As shown in Fig. 5, matching times for different scales of facts are shown. It is obvious that the matching time decreases as the number of nodes increases. With the same order of magnitude of the fact, the matching time decreases as the number of cluster nodes increases. And on a larger scale of fact, the effect is even more pronounced. Therefore, we can improve the matching efficiency by simply scaling the cluster. In addition, the graph can reflect that when the cluster increases from 3 to 5 nodes, the KSSRE matching time decreases the most. The decrease in the matching time for the change in the number of other nodes is reduced. This is because when the number of nodes of the cluster is 3, the data communication is the internal communication of the server, and when the number of the nodes is more than 3, the cost of the network communication between the nodes needs to be considered.

Fig. 5.
figure 5

Comparison of match time.

5 Conclusion

Based on Kafka and Structured Streaming, we extended the general algorithm of the inference engine and implemented a prototype system of distributed rule engine, which is suitable for streaming big data. According to the experimental situation, the rule storage trinomial mesh model is improved and a scheduling model is designed to remove repetitive rules and optimize the matching process. Most importantly, KSSRE is characterized by the reliability, scalability, and fault-tolerance of Structured Streaming. Finally, experimental results show that KSSRE not only supports large-scale factual data inference, but also can achieve better performance by extending the number of cluster nodes.
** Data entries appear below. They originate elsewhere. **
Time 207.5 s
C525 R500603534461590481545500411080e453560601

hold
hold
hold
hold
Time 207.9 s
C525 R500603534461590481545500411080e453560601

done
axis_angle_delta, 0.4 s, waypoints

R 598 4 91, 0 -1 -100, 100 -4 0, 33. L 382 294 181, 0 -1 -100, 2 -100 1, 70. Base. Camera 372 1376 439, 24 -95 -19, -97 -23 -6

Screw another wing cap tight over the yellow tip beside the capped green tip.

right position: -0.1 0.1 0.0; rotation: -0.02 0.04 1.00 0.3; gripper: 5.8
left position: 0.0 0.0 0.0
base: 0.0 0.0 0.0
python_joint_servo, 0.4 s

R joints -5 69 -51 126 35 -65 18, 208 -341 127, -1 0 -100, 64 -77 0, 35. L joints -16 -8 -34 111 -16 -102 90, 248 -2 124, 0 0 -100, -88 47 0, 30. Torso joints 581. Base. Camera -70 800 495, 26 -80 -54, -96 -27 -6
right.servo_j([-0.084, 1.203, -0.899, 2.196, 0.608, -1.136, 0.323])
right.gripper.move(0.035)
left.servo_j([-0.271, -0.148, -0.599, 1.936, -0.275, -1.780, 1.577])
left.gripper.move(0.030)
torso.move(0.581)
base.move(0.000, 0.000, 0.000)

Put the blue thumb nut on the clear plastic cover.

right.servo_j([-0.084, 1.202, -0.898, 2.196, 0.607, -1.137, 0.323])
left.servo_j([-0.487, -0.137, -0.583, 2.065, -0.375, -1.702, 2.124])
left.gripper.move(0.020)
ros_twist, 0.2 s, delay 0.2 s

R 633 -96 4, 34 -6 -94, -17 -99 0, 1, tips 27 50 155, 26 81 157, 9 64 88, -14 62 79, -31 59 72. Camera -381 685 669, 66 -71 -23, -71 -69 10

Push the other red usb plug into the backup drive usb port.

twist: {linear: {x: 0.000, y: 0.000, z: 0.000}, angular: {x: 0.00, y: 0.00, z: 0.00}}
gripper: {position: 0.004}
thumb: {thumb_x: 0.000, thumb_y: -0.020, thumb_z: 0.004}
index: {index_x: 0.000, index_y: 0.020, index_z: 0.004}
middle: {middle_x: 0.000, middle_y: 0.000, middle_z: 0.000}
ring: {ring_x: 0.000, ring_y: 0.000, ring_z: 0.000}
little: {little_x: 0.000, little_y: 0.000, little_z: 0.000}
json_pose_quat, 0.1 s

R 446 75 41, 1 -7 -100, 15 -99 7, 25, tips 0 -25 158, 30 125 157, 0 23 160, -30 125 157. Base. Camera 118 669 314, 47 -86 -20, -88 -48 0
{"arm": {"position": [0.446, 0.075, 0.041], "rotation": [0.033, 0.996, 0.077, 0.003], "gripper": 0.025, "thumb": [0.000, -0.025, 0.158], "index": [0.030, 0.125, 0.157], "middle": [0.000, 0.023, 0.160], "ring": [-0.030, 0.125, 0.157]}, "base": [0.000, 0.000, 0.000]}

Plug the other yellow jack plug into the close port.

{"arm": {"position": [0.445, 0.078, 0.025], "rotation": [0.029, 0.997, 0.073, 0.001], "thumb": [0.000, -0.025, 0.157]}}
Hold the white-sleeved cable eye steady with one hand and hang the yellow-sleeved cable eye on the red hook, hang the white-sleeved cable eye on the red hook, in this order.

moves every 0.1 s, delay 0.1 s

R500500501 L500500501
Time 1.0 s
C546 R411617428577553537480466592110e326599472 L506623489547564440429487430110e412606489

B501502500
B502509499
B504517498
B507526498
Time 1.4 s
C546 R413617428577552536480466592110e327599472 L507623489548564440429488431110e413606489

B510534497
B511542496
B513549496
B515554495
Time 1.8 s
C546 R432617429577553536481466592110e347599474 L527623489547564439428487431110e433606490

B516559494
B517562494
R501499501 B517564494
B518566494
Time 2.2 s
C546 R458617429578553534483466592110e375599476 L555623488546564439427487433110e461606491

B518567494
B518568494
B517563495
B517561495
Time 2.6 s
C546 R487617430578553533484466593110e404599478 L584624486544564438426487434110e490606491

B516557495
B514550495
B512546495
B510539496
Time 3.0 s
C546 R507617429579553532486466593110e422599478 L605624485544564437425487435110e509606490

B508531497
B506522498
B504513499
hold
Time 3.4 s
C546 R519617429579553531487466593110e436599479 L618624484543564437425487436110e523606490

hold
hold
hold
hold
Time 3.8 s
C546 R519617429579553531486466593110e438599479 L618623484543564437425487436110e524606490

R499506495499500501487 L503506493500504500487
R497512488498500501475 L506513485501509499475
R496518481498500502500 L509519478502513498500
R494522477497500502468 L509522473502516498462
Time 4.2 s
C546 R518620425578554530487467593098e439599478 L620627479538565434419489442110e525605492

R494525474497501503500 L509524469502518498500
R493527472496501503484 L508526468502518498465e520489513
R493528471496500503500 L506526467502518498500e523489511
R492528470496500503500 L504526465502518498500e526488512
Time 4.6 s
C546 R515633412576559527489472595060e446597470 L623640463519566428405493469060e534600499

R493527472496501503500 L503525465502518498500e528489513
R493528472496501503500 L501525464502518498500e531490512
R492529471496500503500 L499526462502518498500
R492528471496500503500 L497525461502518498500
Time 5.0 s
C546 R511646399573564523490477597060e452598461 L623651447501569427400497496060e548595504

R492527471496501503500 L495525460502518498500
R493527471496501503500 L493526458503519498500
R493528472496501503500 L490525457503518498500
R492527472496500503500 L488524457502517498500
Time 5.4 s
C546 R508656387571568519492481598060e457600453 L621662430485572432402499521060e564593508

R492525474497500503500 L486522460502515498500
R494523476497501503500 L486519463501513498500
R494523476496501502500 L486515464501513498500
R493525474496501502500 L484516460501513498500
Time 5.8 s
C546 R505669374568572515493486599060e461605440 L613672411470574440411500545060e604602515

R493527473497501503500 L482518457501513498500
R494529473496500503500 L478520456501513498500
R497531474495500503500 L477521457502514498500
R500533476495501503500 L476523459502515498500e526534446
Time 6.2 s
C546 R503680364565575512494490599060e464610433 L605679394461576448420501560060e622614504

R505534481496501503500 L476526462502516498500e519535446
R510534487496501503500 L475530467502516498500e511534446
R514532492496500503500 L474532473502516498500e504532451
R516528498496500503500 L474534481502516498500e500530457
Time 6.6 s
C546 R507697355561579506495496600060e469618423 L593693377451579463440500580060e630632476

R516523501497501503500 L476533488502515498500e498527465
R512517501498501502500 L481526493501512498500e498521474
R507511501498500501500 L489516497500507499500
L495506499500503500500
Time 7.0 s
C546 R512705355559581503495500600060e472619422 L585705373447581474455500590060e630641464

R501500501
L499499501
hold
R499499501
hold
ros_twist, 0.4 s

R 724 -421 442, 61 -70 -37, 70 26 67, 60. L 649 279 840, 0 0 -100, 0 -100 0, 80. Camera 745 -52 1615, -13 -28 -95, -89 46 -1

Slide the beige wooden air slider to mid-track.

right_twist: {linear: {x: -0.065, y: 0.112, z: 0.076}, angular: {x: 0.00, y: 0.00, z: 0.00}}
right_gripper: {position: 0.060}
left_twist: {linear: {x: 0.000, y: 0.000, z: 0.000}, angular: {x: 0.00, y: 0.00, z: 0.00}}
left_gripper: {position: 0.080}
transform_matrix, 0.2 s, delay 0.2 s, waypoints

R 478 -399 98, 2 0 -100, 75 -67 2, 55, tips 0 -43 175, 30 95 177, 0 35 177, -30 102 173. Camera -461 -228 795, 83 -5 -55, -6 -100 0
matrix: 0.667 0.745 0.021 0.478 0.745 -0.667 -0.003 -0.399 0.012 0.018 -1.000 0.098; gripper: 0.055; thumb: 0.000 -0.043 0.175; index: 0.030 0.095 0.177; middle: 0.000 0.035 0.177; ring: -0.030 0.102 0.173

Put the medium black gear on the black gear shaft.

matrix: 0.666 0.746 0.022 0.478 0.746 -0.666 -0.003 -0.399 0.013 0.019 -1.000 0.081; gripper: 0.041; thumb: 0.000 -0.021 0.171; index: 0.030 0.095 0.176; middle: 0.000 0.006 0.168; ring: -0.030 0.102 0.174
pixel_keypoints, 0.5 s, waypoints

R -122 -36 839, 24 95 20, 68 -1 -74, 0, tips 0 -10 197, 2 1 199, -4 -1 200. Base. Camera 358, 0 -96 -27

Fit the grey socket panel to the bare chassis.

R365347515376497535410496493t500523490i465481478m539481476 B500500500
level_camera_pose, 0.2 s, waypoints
In the future, we plan to improve the performance of the rules engine from the aspects of optimizing conflict resolution strategies and improving the degree of memory sharing during matching. Moreover, the reasoning model of the current KSSRE is relatively simple and does not consider the time of data generation (Event-time in the data). In addition, we also plan to write inference results to storage or display in real time.